更新時間: 2019-07-08
目錄
壓縮比
用解壓後的 clonezilla 的 filesystem.squashfs 測試壓縮
壓縮比: zstd, lz4, zstd < gzip, zip < bzip < xz, lzma (7zip)
# Size: 1.1G
tar -cf squashfs-root.tar squashfs-root
# Result: 341M
gzip < squashfs-root.tar > squashfs-root.tar.gz
# Result: 341M
zip squashfs-root.tar.zip squashfs-root.tar
# Result: 309M
bzip2 < squashfs-root.tar > squashfs-root.tar.bz
# Result: 217M
xz -k squashfs-root.tar
tar
Useful opts:
- --numeric-owner # always use numbers for user/group names
- --exclude=PATTERN
- -C, --directory DIR # change to directory DIR
- -t, --list
- --strip-components count # strip NUMBER leading components on extraction
-
-a, --auto-compress # use archive suffix to determine the compression program
# 接受 "tar.xz", 不接受 "tzx"
Folder 尾的 "/" 不影響
tar -cvf MyFolder.tar MyFolder
tar -cvf MyFolder.tar MyFolder/
測試 tar 檔(-t, --list)
tar -tf test.tar
查看檔內檔案的 uid 及 gid
tar --numeric-owner -vtf test.tar
drwxr-xr-x 0/0 0 2023-12-24 21:23 test/ -rw-r--r-- 0/0 0 2023-12-24 21:22 test/test.txt
解開來自不同系統的 tar 檔時一定要用到它
tar --numeric-owner -zxf ubuntu-12.04.tar.gz -C /lxc/u12/rootfs/
個別 subfolders / files 不打包(--exclude)
整個 uploads Folder 不 keep (public_html/uploads)
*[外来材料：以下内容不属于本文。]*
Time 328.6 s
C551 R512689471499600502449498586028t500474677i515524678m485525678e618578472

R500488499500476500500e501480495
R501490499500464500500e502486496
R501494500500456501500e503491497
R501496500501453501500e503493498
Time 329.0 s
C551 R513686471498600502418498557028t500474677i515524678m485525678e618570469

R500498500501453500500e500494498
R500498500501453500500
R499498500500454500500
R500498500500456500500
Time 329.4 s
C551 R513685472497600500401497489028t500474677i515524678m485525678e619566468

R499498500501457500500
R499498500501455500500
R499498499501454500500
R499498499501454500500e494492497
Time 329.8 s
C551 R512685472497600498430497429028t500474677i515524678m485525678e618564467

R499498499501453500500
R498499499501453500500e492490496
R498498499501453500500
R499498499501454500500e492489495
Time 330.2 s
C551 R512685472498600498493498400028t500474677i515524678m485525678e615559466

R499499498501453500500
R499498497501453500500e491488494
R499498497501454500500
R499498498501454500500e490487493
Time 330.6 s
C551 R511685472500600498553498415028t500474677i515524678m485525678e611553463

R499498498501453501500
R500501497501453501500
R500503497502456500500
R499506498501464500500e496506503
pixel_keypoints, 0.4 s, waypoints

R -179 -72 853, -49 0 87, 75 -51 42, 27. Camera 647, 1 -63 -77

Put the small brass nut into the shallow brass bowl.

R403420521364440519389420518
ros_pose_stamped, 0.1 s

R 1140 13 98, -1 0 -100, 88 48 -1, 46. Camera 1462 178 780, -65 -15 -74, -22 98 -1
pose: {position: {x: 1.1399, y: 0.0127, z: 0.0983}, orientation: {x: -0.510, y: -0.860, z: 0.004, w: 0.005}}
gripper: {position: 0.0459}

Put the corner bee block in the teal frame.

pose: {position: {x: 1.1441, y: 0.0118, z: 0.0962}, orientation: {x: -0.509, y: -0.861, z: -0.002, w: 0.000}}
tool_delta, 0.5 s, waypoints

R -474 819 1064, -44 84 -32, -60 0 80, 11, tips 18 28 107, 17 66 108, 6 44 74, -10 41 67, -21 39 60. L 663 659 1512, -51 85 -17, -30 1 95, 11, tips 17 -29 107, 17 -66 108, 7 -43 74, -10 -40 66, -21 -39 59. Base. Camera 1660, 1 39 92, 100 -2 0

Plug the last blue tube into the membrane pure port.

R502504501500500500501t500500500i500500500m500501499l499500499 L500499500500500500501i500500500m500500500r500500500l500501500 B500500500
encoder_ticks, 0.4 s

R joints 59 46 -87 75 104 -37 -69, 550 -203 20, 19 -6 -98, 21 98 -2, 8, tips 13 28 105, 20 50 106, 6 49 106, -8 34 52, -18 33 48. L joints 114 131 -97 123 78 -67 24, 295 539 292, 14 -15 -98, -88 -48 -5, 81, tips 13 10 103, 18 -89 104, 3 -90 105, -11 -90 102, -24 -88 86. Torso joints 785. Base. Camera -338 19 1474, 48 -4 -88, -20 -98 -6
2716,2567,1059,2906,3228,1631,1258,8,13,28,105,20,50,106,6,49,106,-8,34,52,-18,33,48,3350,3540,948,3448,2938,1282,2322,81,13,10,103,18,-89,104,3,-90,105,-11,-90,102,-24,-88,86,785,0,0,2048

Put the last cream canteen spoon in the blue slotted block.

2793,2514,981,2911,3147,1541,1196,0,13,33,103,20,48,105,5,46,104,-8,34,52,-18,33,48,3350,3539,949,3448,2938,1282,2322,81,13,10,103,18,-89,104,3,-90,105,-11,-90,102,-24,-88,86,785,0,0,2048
tar -czvf backup.tar.gz public_html --exclude "public_html/uploads"
* 支援 multiple exclude
* use shell syntax, or globbing, rather than regexp syntax
* public_html/uploads2 不會中被 exclude
* "--exclude public_html/uploads/" 會令 exclude 無效 !!
* "--exclude uploads" 所有層內的uploads都會被 exclude
PATTERN
- '*' or '?' # Globbing
- '[a-e]' # character class
保留 uploads Folder, 但沒有內容
tar -czvf backup.tar.gz ./public_html --exclude "./public_html/uploads/*"
* quoting the patterns to protect them from shell expansion
Exclude By Full Path
# "./" 必須對應
tar -zcf public_html.tar.gz --exclude=./public_html/tmp ./public_html
* 此方法(Full Path)不會 exclude 其他層內的 "public_html/tmp"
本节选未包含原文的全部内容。